Normally games are televised live on Sunday afternoons and Monday evenings but since the middle of September the networks have been showing instead Canadian Football, old “classic” games, or baseball, now in the last days of its season. None of this satisfies National Football League addicts.

Television income is one of the points at issue. The players have asked for fifty per cent to be allocated to them, to be divided on a seniority scale, and changes in the system of medical checks. They are unhappy about the way drug testing is conducted, want each player to have the right to a second medical opinion and a surgeon of his choice, and to be told all pertinent information about his injuries. The very fact that these medical demands have to be made shows how dissatisfied the players are with the present situation. At the time of writing, labour and management remain deadlocked on all these points.

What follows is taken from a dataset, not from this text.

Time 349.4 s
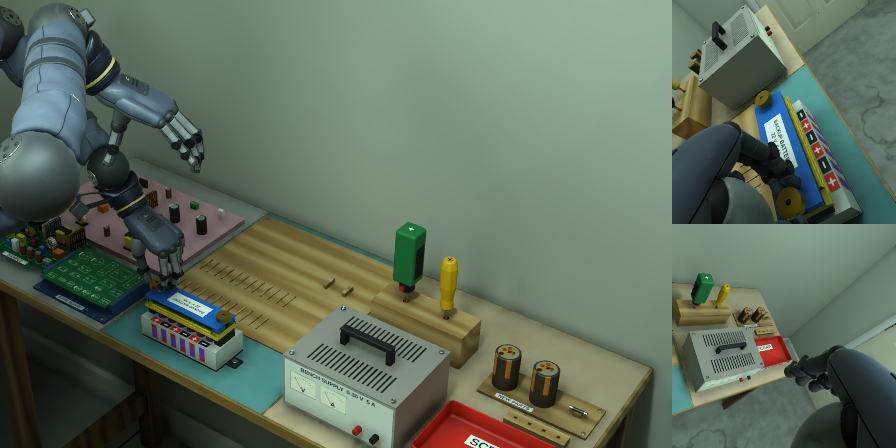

The point about the players’ high wages deserves some further comment. In a number of cases high salaries can be the front behind which surplus value reaches the pockets of wealthy capitalists. However, the American brand of football is hard, bruising work and the great majority of players come from the working class, often from the desperately poor. Under capitalism wages represent the value of labour power — that is. the average cost of producing and reproducing the worker. American football is such a dangerous game that even in a deep recession — with welfare checks (dole) a probable alternative — it is only the high pay and other lucrative trappings that induce men to make a living of it.

American football is well able to pay such wages: with only a few top clubs widely scattered over a large country, even the unsuccessful play in front of near capacity crowds. On top of this is the large income from television. This contrasts sharply with the situation in Britain where a large number of clubs are in competition and many are near to bankruptcy. Recently the Rugby League players in England threatened to strike, but this dispute has been smoothed over. The threat of being driven out of business is often used by capitalist spokesmen, sometimes in defiance of the truth, in order to dissuade workers from pursuing pay claims. In the case of the Rugby League, however, a prolonged stoppage may well have closed many clubs. The Rugby League game is only part professional anyway, the players’ main income deriving from other jobs when they are lucky enough to have one. There is no suggestion however of the NFL clubs going to the wall, even though a long strike is considered possible.

To dispel any lingering doubts about whether the issues in the footballers’ strike are indeed the same as in an “ordinary” industrial dispute, we give two quotations from the International Herald Tribune of 2 and 3 October 1982. Gene Upshaw , Union President, said:

“It is a tragic situation to be dealing with these people. They don’t care about you. We’re replaceable parts. We asked them what gives them the right to give 1500 players a physical examination. Then we said “what if 1500 players refuse to take them?” They said they would get 1500 other players.”

Jack Donlan, director of the League’s Management Council, presented the management view:

“Their proposals, we perceive, are designed to control the game. They’re always talking about their wage scales, their medical program. They’re trying to take away everything that has made this game and this League great.”

There you have it; we have been wrong all the time. The crowds don’t turn up to see the players play. They don’t even go to see the managers manage, which can be a spectaclc in itself in the United States. They go to see the owners own.
E C EDGE

The dispute was settled shortly after this piece was written. None of the players’ demands was met and they returned to work.